Bringing the author into the picture, the scenario pivoted on the Rev. Dodgson's obsession with photographing little girls. "Nobody really objected to his wanting to take pictures of them in their underwear," Mr. Schmidt says, "but there was a point at which Alice Liddell's mother said to him it would be better if he didn't write her any more love letters." For the centerpieces of the two acts, Mr. Schmidt wrote monologues for Alice and Dodgson reflecting years later on their relationship and circling closer to the touchy subject of pedophilia than anything Lewis Carroll ever wrote.

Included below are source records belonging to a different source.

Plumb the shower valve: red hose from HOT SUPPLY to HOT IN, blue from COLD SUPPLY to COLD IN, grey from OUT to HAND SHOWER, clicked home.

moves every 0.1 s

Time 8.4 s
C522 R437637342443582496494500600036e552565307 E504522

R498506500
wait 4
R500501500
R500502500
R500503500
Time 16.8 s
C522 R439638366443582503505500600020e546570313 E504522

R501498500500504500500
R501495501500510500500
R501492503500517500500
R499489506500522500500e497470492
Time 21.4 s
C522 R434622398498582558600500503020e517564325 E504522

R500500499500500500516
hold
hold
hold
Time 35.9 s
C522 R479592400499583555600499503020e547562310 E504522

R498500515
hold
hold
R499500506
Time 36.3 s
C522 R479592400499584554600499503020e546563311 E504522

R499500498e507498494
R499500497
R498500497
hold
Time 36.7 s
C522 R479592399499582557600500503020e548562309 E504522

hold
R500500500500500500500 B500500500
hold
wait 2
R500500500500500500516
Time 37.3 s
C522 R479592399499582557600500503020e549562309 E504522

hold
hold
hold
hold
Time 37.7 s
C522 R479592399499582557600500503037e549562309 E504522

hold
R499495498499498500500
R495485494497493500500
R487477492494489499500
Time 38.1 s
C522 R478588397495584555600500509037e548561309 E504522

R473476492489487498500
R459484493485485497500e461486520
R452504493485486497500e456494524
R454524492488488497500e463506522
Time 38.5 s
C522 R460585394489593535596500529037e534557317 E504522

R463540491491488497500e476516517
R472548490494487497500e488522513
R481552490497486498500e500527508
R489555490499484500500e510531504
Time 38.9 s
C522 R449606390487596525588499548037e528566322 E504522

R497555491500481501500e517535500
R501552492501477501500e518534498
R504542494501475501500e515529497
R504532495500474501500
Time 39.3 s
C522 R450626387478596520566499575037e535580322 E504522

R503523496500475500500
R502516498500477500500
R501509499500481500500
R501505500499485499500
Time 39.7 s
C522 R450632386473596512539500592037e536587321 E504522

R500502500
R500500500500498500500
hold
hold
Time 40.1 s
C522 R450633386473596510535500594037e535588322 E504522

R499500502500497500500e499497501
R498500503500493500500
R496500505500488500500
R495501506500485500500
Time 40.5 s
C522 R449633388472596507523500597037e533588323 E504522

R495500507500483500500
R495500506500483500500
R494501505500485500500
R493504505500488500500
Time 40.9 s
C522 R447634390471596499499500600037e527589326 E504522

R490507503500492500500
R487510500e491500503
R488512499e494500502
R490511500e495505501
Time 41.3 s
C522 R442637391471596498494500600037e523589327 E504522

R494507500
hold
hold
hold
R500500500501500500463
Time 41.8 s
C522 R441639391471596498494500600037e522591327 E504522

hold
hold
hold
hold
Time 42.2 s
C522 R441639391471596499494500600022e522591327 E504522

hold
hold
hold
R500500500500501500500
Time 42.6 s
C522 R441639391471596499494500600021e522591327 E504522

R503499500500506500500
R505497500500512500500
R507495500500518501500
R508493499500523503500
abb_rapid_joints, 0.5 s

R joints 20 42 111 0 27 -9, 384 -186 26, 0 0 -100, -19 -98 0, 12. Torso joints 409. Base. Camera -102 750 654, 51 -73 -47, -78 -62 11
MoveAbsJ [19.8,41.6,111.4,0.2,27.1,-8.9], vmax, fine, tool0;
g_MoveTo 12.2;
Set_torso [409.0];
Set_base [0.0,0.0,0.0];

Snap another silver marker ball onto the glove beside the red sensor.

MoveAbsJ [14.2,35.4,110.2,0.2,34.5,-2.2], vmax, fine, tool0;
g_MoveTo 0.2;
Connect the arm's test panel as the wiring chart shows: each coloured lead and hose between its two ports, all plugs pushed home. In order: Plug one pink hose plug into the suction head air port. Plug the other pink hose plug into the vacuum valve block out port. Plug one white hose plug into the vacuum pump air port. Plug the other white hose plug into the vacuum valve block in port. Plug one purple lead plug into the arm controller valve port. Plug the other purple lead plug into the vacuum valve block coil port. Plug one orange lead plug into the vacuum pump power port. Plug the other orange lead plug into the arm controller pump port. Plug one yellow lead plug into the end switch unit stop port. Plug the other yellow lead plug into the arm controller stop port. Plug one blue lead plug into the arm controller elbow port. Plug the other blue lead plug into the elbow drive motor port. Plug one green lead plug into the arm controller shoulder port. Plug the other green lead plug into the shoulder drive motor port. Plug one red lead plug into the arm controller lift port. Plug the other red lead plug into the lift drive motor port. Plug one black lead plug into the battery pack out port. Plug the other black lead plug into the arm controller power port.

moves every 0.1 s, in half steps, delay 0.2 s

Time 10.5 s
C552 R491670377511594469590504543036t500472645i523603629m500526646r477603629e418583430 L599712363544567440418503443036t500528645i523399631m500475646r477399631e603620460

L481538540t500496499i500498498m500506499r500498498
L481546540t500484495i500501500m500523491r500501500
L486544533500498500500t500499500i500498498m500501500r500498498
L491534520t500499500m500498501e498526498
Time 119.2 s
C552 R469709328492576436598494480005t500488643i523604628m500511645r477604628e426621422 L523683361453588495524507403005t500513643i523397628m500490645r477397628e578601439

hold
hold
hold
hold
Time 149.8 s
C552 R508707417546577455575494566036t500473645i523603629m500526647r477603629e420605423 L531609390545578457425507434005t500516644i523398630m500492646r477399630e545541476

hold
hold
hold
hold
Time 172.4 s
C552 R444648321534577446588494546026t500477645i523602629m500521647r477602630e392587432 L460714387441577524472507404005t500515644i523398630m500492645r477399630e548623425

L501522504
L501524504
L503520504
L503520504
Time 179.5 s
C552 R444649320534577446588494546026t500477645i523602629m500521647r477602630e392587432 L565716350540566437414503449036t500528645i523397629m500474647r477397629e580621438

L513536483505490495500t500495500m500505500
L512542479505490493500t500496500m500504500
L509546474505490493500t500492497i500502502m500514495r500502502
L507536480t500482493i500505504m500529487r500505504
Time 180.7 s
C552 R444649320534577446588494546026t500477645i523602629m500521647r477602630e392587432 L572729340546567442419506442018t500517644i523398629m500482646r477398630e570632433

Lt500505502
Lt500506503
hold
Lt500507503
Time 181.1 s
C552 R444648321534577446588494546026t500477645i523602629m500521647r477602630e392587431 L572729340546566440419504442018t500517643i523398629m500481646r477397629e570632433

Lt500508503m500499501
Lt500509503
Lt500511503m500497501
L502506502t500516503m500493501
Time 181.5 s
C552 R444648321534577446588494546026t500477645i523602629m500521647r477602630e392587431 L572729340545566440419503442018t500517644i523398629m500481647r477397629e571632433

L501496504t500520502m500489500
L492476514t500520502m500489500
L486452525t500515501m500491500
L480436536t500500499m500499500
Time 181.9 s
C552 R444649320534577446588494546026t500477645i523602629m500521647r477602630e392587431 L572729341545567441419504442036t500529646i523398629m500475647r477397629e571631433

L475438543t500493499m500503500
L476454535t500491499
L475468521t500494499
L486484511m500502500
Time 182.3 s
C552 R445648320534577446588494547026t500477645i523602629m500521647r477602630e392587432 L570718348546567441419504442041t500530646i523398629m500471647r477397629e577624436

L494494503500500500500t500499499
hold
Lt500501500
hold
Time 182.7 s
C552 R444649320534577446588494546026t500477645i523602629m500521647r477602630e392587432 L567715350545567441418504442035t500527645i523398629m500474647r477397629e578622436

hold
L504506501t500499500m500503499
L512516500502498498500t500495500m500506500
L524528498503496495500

To fit Mr. Wilson's visual scheme, Mr. Schmidt supplemented familiar scenes from "Alice in Wonderland," such as the Mad Hatter's tea party and Humpty Dumpty's dispensing advice to Alice, with classic Carroll nonsense verses ("Jabberwocky," of course) and even some of his word puzzles. "One thing that's special about Paul is he knew my work from the beginning," says Mr. Wilson. "I started out with works that were silent. Then I did plays that were texts of nonsense, where the words were just sounds. Later I did texts that made sense. But Paul has always been fascinated with the integrity of the word, not only with its meaning but with its sound and its musicality. That's something we share."

So in creating a text for Mr. Wilson, Mr. Schmidt knew how to feed him flavors that he liked? "Exactly."